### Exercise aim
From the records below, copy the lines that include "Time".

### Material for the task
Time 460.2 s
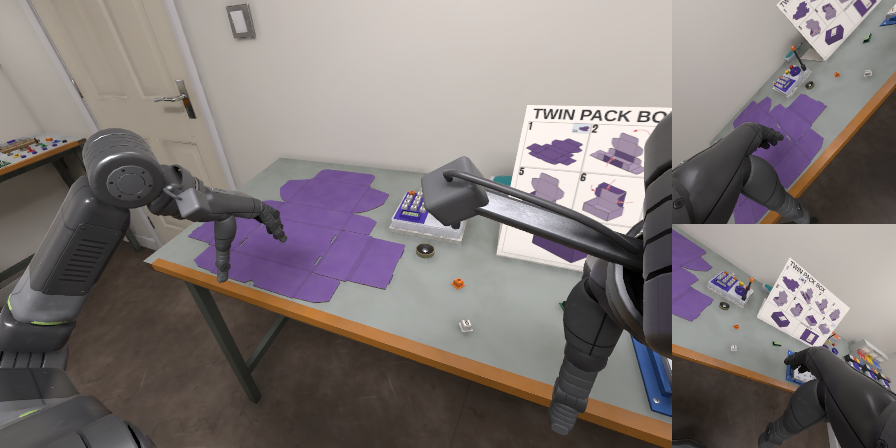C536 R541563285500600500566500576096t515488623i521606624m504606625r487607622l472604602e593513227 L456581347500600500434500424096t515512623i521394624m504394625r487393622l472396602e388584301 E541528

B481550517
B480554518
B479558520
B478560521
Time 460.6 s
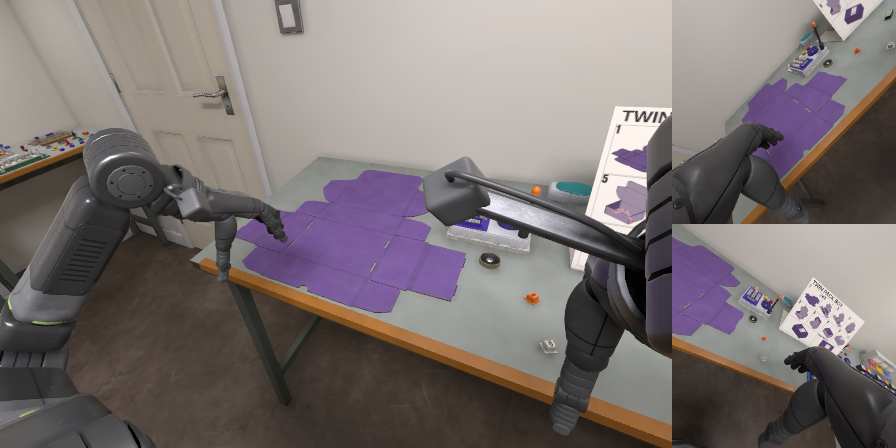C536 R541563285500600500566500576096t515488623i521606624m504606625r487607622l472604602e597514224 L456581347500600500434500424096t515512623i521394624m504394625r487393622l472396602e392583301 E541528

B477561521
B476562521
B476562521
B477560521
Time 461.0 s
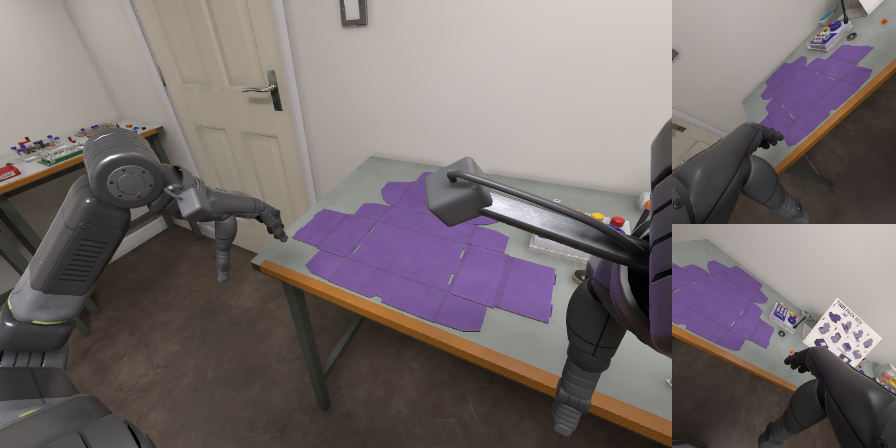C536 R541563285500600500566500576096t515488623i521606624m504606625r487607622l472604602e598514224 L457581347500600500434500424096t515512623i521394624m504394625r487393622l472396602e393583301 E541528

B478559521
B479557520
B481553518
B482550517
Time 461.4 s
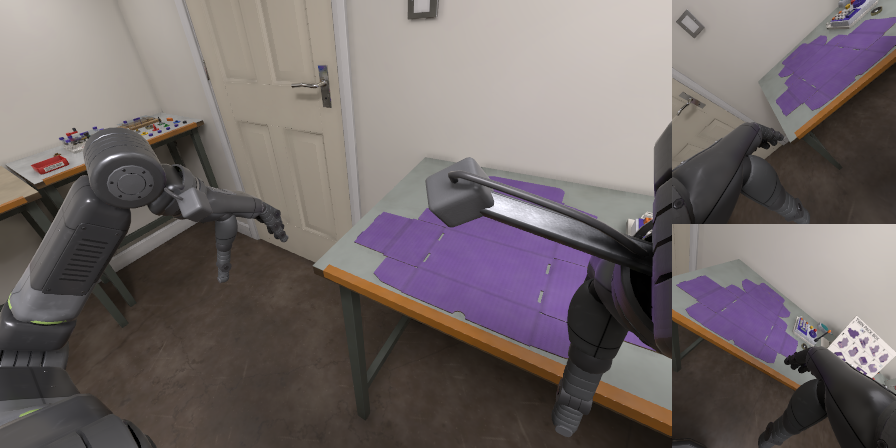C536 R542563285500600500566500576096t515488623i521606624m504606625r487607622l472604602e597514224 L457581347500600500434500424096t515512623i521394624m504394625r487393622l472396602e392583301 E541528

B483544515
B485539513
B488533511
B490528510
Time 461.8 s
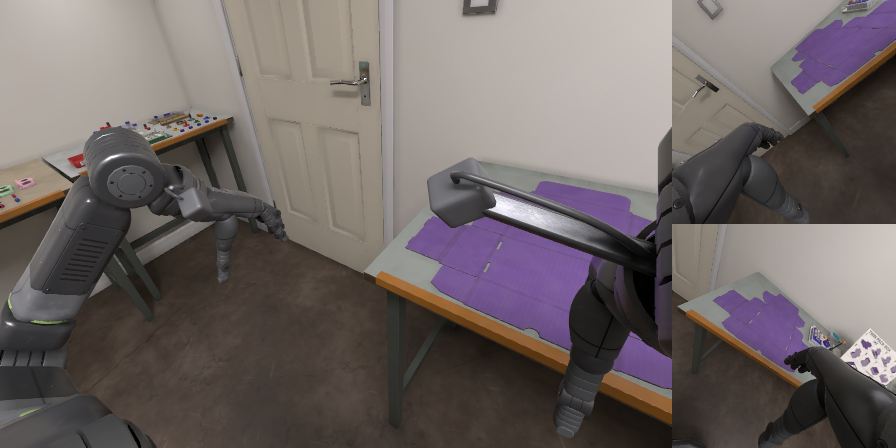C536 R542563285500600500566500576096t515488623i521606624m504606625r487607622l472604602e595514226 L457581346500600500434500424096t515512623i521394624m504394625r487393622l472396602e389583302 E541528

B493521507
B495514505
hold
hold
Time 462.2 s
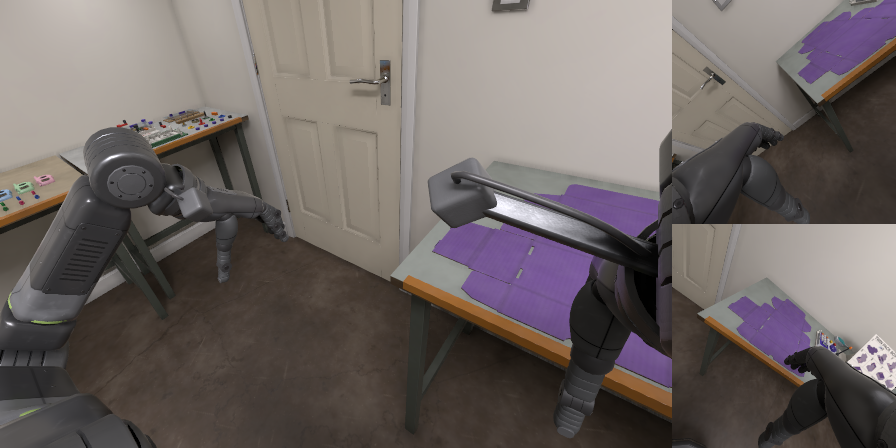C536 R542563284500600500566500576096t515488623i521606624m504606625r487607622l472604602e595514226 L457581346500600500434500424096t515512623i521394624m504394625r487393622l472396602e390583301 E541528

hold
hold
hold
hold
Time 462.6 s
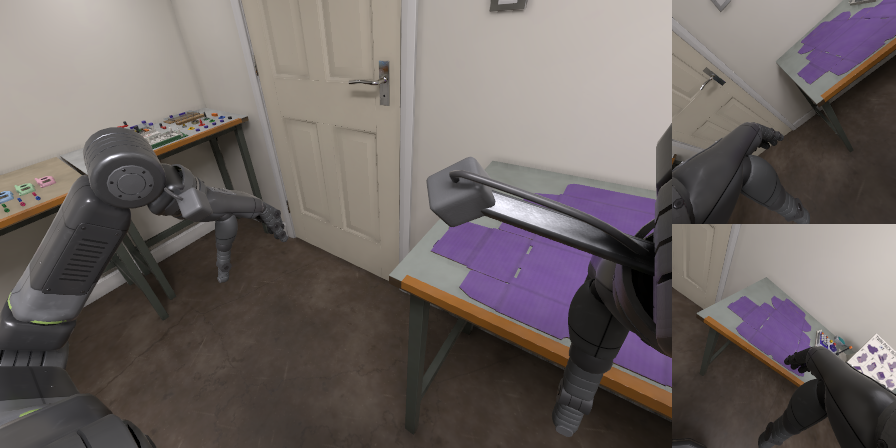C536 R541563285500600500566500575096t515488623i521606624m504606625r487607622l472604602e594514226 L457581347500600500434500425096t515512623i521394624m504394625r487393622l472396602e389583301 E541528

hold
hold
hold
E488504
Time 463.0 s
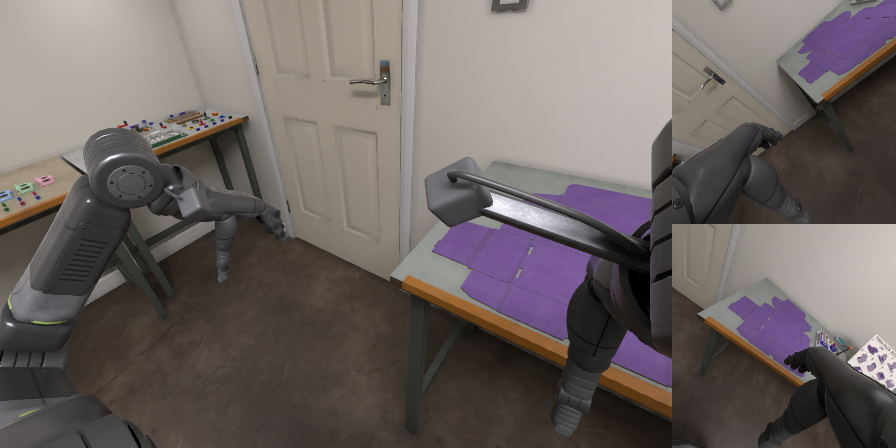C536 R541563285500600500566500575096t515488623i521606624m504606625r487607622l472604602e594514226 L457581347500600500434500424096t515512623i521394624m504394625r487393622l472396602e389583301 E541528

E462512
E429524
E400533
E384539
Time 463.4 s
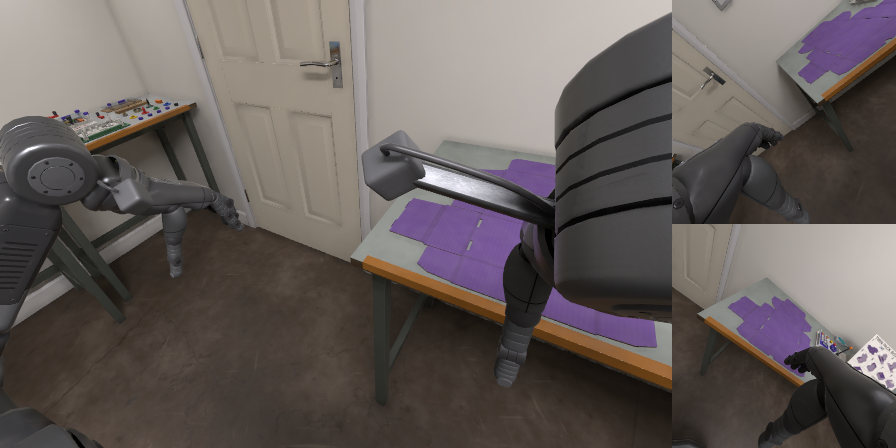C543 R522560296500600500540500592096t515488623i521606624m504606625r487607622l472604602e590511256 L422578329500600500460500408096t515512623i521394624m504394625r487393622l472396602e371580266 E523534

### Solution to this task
Time 460.2 s
Time 460.6 s
Time 461.0 s
Time 461.4 s
Time 461.8 s
Time 462.2 s
Time 462.6 s
Time 463.0 s
Time 463.4 s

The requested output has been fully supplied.